On Tuesday, Obama made his first public comment on the leaks. The President spoke at the Rose Garden after a meeting with congressional leaders to discuss the war funding.
PRESIDENT BARACK OBAMA: I also urged the House leaders to pass the necessary funding to support our efforts in Afghanistan and Pakistan. I know much has been written about this in recent days as a result of the substantial leak of documents from Afghanistan covering a period from 2004 to 2009. While I’m concerned about the disclosure of sensitive information from the battlefield that could potentially jeopardize individuals or operations, the fact is these documents don’t reveal any issues that haven’t already informed our public debate on Afghanistan. Indeed, they point to the same challenges that led me to conduct an extensive review of our policy last fall.

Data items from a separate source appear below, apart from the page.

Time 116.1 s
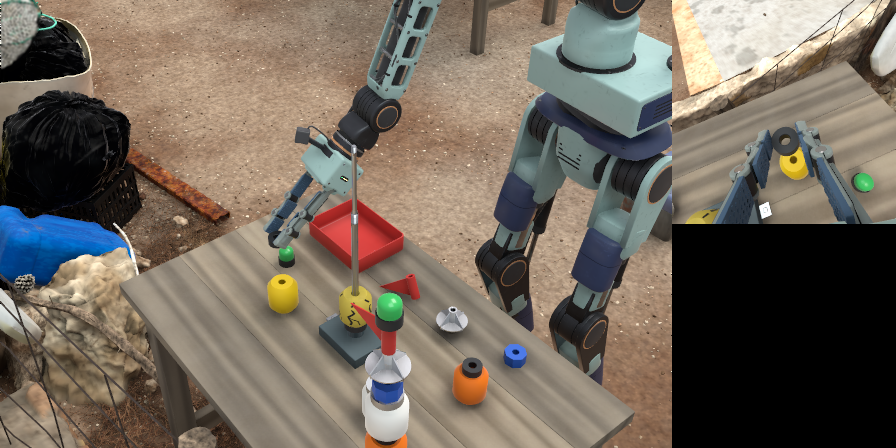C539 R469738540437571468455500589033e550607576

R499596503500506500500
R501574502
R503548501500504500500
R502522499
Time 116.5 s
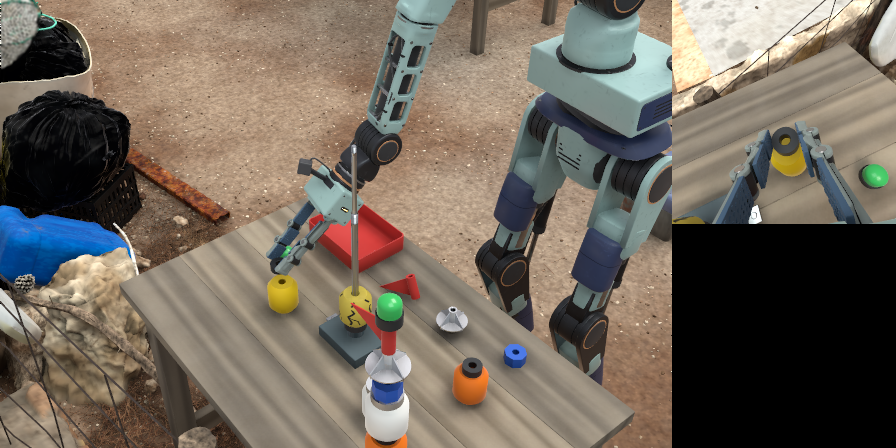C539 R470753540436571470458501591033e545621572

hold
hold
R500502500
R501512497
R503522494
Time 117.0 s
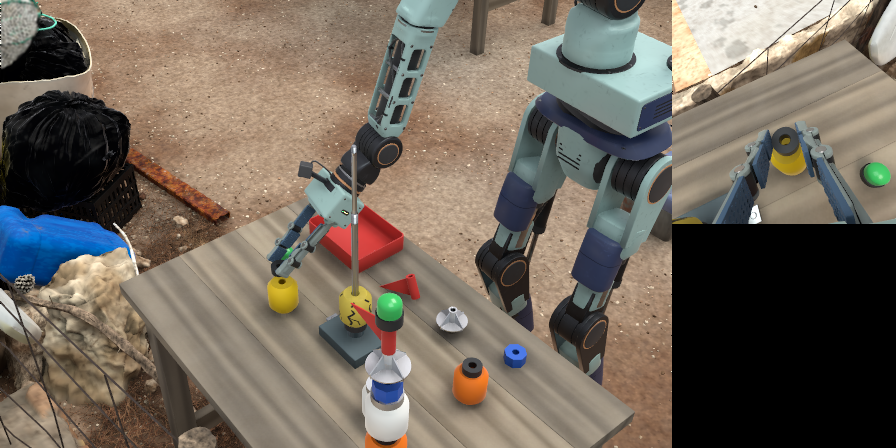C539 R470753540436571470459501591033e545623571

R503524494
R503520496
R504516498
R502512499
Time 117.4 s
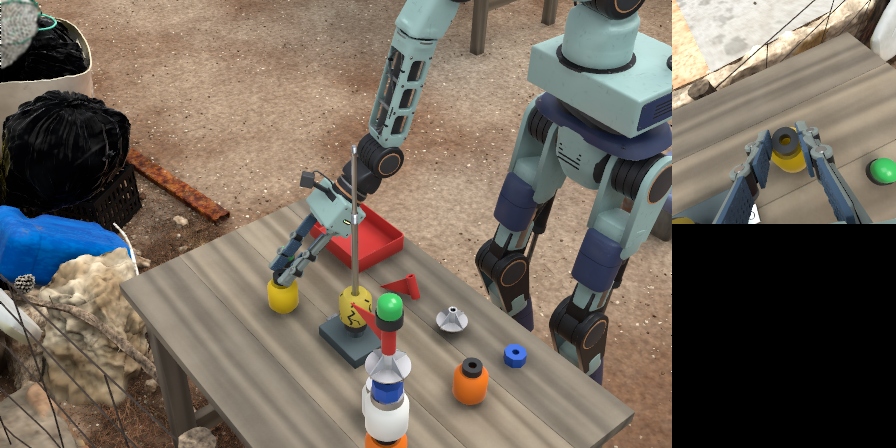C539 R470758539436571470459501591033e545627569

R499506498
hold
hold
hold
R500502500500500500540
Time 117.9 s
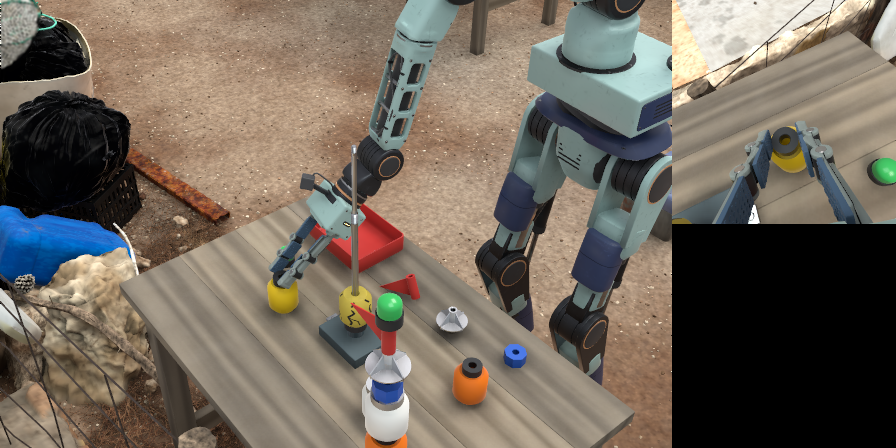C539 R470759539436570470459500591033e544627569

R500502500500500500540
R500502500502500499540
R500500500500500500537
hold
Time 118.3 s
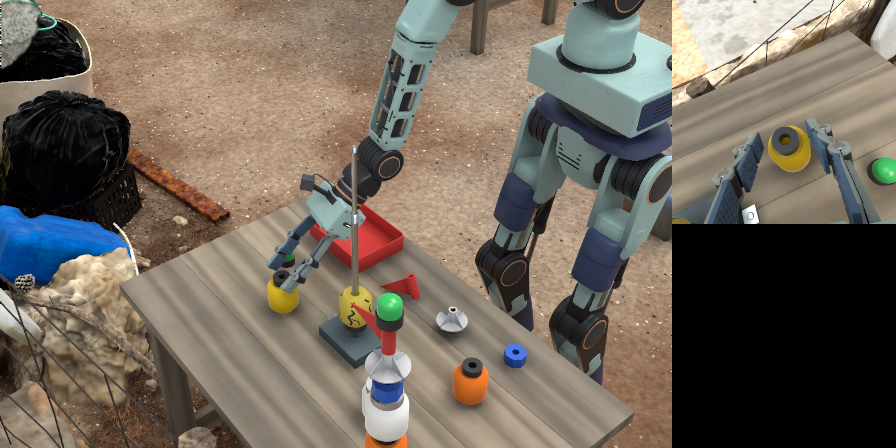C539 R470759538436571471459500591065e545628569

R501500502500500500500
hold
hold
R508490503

So let me underscore what I’ve said many times: for seven years, we failed to implement a strategy adequate to the challenge in this region, the region from which the 9/11 attacks were waged and other attacks against the United States and our friends and allies have been planned. That’s why we’ve substantially increased our commitment there, insisted upon greater accountability from our partners in Afghanistan and Pakistan, developed a new strategy that can work, and put in place a team, including one of our finest generals, to execute that plan. Now we have to see that strategy through.
And as I told the leaders, I hope the House will act today to join the Senate, which voted unanimously in favor of this funding, to ensure that our troops have the resources they need and that we’re able to do what’s necessary for our national security.

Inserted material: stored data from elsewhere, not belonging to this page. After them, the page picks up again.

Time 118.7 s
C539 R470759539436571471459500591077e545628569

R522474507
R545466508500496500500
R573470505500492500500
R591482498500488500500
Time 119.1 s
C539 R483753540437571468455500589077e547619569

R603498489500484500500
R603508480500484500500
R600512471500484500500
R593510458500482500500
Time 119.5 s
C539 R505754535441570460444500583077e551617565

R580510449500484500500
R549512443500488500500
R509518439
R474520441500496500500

AMY GOODMAN: Meanwhile on Capitol Hill, the man President Obama tapped to head US Central Command and oversee the wars in Iraq and Afghanistan also denounced the leaks. General James Mattis was nominated to replace General David Petraeus. At his confirmation hearing before the Senate Armed Services Committee, General Mattis was questioned by Arizona Republican John McCain.
SEN. JOHN McCAIN: What effect does this publication of these top-secret communications—what effect does that have on the degree of candor that military officers and senior NCOs in the field, who are doing their best to report, the best of their ability, what effect does this have on them?
GEN. JAMES MATTIS: Sir, I would speculate that due to the urgency of the operations in a combat zone, it probably won’t have much, because at the moment they’re actually reporting, they’re probably more eager to get the truth up the chain of command. That said, I just thought it was a—just an appallingly irresponsible act to release this information. It didn’t tell us anything, that I’ve seen so far, that we weren’t already aware of. I’ve seen no big revelations. One of the newspaper headlines was that it’s a—the war is a tense and dangerous thing. Well, if that is news, I don’t know who it’s news to that’s on this planet.
SEN. JOHN McCAIN: But there is also reports that certain elements of ISI are at least cooperating to some extent with the Taliban. Is that correct?
GEN. JAMES MATTIS: That’s correct, yes, sir.
SEN. JOHN McCAIN: And could that be because they’re hedging their bets as to whether the United States is going to remain or not?
GEN. JAMES MATTIS: Sir, I need to get more current. However, history didn’t start at 2001, and some of those same groups we had a relationship with back when we were fighting the Soviets. So it’s no surprise to me that there may be some continued relationship there, but whether or not it’s because they’re working with them, they’re trying to infiltrate them, there’s any number of motives, and I’m just not current enough to say why. I think, though, that it’s hard to wipe the slate clean and just start over at any one point. And clearly, the offensive against many of the people they allegedly used to work with is showing they’re no longer friends with most of them.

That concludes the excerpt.